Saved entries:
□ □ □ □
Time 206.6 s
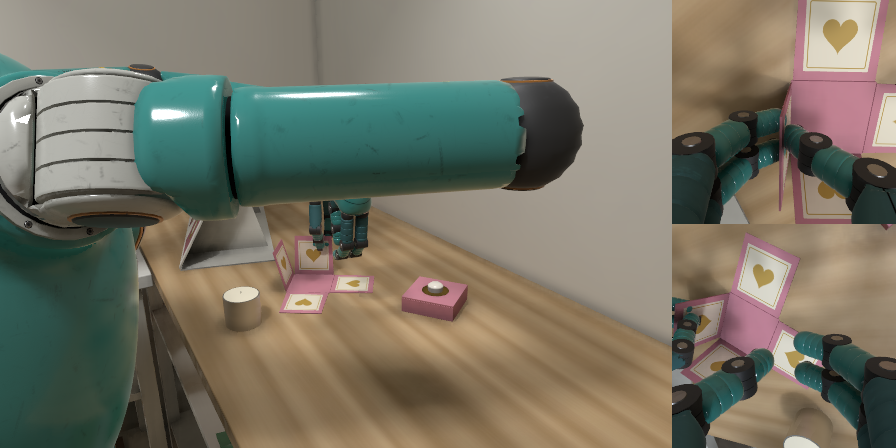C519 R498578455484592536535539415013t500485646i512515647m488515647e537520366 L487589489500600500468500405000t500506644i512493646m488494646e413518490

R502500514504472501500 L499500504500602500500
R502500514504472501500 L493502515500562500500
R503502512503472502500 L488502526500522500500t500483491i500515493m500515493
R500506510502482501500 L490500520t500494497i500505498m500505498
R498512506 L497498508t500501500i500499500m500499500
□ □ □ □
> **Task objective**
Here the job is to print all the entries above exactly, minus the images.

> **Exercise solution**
Time 206.6 s
C519 R498578455484592536535539415013t500485646i512515647m488515647e537520366 L487589489500600500468500405000t500506644i512493646m488494646e413518490

R502500514504472501500 L499500504500602500500
R502500514504472501500 L493502515500562500500
R503502512503472502500 L488502526500522500500t500483491i500515493m500515493
R500506510502482501500 L490500520t500494497i500505498m500505498
R498512506 L497498508t500501500i500499500m500499500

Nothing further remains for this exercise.